A World of One's Own | An Essay by Daniel Miyares

The author discusses his latest book and a reoccurring theme in his work.
  As I finished the art for my new picture book, Night Out (Random, May, 2018), it dawned on me that aloneness is a recurring theme in the stories I tell. I can’t even pretend to consciously orchestrate all that goes into creating a compelling picture book. I can only listen closely to my thoughts and feelings. I never set out to tackle that theme. You might say it found me. One of my favorite artists, Andrew Wyeth once said, “I think anything…which is contemplative, silent, shows a person alone—people always feel is sad. Is it because we've lost the art of being alone?” This quote made me wonder: Is there really an art to being alone? I soon came to realize that there is a distinct difference between being alone and being lonely.  When I was a child I had an older brother and plenty of kids in the neighborhood to run around with. I didn’t want for friends. But I did crave those quiet moments when I could be alone—when I could close my eyes, and in the darkness, imagine. Sometimes I would squint until only flickers of light—a passageway to something new—could pass my eyelashes, and I would make up stories about the shapes I saw.

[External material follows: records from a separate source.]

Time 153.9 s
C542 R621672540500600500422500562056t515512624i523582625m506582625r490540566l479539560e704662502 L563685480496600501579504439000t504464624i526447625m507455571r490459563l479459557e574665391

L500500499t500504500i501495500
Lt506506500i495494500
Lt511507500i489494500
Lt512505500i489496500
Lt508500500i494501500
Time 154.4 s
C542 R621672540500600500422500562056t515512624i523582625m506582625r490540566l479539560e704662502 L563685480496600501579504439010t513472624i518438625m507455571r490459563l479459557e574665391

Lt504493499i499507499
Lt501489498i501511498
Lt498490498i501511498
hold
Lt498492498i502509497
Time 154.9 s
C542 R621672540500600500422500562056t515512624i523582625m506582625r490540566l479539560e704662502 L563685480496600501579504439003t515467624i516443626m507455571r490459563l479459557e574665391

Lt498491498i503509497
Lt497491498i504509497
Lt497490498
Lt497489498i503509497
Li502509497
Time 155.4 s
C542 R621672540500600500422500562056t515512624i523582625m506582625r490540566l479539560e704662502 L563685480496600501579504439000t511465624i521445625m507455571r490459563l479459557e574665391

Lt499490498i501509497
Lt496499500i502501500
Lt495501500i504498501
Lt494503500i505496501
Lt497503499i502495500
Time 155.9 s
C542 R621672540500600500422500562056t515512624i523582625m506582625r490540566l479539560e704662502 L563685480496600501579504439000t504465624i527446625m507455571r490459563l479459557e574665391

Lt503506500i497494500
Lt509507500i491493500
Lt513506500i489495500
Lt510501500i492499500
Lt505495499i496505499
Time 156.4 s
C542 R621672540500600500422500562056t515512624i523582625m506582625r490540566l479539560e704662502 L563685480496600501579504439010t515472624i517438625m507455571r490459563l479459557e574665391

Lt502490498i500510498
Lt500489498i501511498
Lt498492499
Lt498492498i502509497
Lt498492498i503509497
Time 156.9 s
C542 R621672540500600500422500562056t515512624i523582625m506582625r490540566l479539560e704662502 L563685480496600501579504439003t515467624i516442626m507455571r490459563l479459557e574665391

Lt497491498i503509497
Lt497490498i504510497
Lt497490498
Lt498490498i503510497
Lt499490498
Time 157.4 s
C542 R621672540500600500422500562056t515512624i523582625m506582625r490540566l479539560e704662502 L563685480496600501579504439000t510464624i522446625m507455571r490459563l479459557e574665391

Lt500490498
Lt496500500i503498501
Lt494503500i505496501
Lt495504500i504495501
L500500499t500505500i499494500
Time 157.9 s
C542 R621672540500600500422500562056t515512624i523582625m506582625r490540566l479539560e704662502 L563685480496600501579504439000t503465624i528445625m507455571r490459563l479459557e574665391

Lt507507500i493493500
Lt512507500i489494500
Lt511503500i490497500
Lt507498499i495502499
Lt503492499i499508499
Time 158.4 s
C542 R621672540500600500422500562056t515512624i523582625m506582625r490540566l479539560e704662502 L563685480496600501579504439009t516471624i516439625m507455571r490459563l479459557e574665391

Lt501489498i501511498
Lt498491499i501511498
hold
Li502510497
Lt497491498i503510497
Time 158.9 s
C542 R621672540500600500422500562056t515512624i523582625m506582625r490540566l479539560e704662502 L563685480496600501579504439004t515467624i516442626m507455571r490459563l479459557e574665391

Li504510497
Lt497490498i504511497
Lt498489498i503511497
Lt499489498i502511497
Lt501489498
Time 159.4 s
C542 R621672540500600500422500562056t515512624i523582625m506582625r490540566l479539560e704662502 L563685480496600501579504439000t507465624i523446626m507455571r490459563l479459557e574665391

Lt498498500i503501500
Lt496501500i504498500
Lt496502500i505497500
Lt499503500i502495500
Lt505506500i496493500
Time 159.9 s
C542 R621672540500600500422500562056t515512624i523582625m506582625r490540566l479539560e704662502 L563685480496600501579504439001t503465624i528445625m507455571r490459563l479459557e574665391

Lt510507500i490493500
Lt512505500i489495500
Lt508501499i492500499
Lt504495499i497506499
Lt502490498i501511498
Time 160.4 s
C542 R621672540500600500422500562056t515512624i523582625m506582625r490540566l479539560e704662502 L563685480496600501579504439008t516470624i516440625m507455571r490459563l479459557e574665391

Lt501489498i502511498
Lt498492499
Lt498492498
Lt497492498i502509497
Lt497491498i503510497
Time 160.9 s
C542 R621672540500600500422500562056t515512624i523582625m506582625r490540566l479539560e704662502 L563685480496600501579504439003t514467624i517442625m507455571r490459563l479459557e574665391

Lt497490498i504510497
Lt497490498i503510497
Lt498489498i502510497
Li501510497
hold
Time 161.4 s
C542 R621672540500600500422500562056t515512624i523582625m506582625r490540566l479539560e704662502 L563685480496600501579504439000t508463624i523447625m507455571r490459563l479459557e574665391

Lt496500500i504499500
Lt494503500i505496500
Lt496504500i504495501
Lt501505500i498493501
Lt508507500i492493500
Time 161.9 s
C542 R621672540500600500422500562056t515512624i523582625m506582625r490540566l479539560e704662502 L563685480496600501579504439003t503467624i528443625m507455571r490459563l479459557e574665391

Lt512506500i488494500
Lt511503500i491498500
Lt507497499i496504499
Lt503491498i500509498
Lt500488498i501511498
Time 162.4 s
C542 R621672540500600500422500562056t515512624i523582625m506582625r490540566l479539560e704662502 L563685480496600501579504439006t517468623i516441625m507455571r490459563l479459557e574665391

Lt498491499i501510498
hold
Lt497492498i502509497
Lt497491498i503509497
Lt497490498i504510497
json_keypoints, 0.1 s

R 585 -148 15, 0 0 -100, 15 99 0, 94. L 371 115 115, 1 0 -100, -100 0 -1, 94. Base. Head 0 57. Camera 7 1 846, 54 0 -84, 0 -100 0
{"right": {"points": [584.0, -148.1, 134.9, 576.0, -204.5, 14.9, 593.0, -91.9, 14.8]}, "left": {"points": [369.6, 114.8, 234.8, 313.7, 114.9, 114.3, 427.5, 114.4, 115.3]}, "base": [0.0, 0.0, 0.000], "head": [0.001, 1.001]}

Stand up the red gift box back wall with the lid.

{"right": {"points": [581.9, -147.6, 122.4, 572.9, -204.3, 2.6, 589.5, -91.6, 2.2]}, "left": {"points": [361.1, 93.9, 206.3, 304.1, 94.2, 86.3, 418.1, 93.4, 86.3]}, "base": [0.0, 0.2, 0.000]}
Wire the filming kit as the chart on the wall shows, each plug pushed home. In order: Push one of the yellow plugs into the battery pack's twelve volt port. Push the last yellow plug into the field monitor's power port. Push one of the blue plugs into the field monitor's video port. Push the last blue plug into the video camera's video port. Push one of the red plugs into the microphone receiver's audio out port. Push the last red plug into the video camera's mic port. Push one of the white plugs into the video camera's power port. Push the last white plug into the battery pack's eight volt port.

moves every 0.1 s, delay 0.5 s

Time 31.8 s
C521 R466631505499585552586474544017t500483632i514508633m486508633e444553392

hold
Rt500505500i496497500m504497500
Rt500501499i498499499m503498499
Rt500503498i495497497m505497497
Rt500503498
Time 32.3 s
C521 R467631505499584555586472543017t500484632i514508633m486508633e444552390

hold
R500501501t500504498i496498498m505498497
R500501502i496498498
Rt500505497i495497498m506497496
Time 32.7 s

Daniel Miyares at work Photo by Stella Miyares

And then, when I came back to reality, I would start to draw! (At four years old I had discovered that with a pencil, paper, and a portion of courage I could explore anything I wanted.) Drawing quickly became my escape, my truth teller, my shield, my praise-getter, my own private joy. As I grew older, I learned that one’s imagination is a vast, endless world that each of us, alone, has unlimited access to. Of course we can report back to others on what we see, but only we get to discover, firsthand, the wonders that live there. The words I write and the pictures I paint are my way of sharing all the places I’ve been. In Night Out I wanted to show a child literally gaining access to his imagination. The story begins with a young boy who has reluctantly found himself alone among others. But it is just this solitude that enables him to discover a small thing that others miss; he finds an invitation to venture into the unknown. And despite his fear and uncertainty, he ventures forth…. I like to think of Night Out as a letter of encouragement to those who are feeling lonely in the face of aloneness--my personal invitation to young readers and listeners to escape into the wonders of your imagination.